Além de atuar na manutenção da saúde dos ossos e do sistema imunológico, a vitamina D teria o potencial de se ligar diretamente a receptores de células cancerosas e pode impedir a disseminação delas, apontam os especialistas.
Os autores do trabalho se mostraram animados com os resultados e entendem que eles podem modificar a forma como essa enfermidade será tratada no futuro.
Mas eles mesmos ponderam que são necessários novos estudos, com um número maior de pacientes, para confirmar esses achados iniciais.
Como o estudo foi feito
A investigação foi conduzida na Faculdade de Medicina de Botucatu da Universidade Estadual Paulista (Unesp), no interior de São Paulo.
Foram recrutadas 80 mulheres com mais de 45 anos diagnosticadas com câncer de mama.
Todas elas fariam o chamado tratamento neoadjuvante, que consiste em passar por sessões de quimioterapia durante seis meses antes de fazer uma cirurgia para a retirada do tumor.
“Há um grupo de pacientes que apresenta um câncer de mama grande ou agressivo. Então, antes de remover o tumor com a cirurgia, precisamos começar com algum tipo de medicamento, como a quimioterapia na veia, para diminuir o tamanho dele e posteriormente fazer a operação em condições melhores”, contextualiza o cirurgião oncológico Renato Cagnacci Neto, do Centro de Referência de Tumores da Mama do A.C.Camargo Cancer Center, na capital paulista.
O especialista, que não esteve envolvido com o estudo da Unesp, calcula que a taxa de mulheres com câncer de mama que necessita do tratamento neoadjuvante (químio antes da cirurgia) varia de 20% a 40%, a depender da realidade de cada país.
No início do experimento, as voluntárias foram submetidas a exames de sangue para medir o nível de vitamina D que tinham.
Na sequência, as pacientes foram divididas em dois grupos.
O primeiro passaria a receber, durante o semestre de químio, uma suplementação de vitamina D numa dosagem de 2 mil unidades internacionais (UI).
Já segunda turma tomou placebo, uma substância sem nenhum efeito terapêutico.
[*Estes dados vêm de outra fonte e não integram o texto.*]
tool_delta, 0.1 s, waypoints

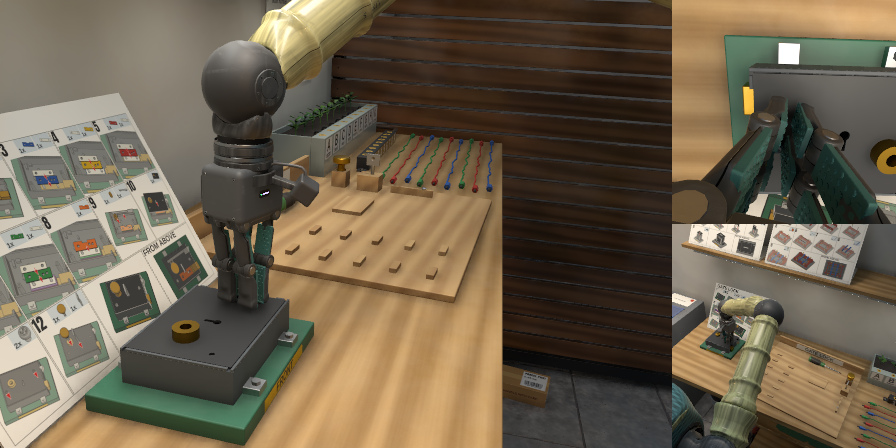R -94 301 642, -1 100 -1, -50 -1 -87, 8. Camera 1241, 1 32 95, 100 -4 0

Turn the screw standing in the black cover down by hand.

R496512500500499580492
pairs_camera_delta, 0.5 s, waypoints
Passados os seis meses, todas fizeram um novo exame de sangue, para ver como os níveis de vitamina D tinham se alterado no período.
Os laudos mostraram que o primeiro grupo, que fez a suplementação, estava com uma quantidade maior desse hormônio no organismo.
Mas o resultado mais importante veio na sequência: 43% das pacientes que suplementaram a vitamina D apresentaram uma resposta patológica completa (quando avaliações em laboratório dos tecidos removidos durante a cirurgia não encontram mais células tumorais).
Já entre aquelas que tomaram apenas placebo, essa taxa ficou em 24%, quase vinte pontos percentuais abaixo.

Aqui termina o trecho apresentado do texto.